Abstract

During the 20th Century the flow of most rivers in the United States was regulated by diversions and dams, with major impacts on riparian forests. Few unregulated rivers remain to provide baseline information for assessing these impacts. We characterized patterns in riparian plant communities along chronosequences on the unregulated Yampa River and the regulated Green River in northwestern Colorado, examining patterns in plant species diversity in relation to the ages of floodplain terraces. On both rivers, mean plant species richness in cottonwood ( Populus deltoides Marshall subsp. wislizenzii (Watson) Eckenwalder) dominated riparian forests declined by more than 50% from young sites (<20 years) to old upland terraces (>250 years). Mean species richness (number of plant species/1000 m 2) was 40% higher on the unregulated Yampa River than on the regulated Green River, and 84% of the variance in total species richness related to age class, river, and tree cover.
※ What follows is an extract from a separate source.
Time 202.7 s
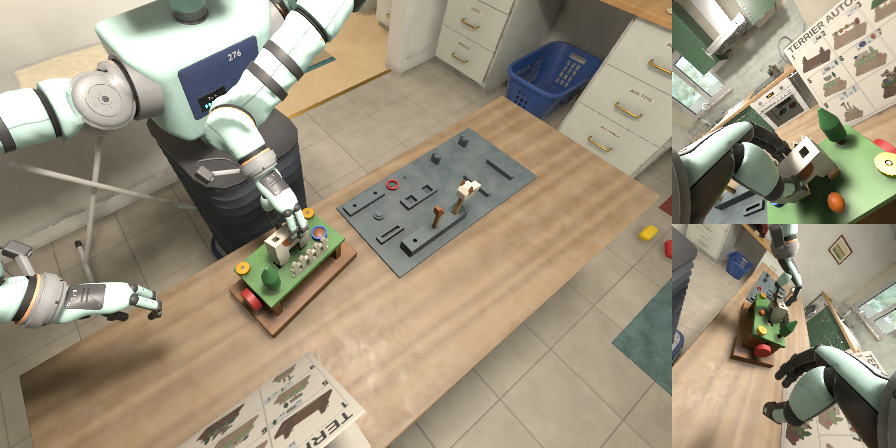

One-third of the plant species in all plots were exotic and 63% of the variance in exotic species richness was explained by a positive correlation with the richness of native species. On the Yampa and Green Rivers, ecosystem development and river regulation both reduce species richness, and these effects appear to be additive. The methods and insights from this study can be applied to other river systems to investigate the processes that change species diversity over time, and vegetation responses to the major changes in environmental conditions that follow river regulation.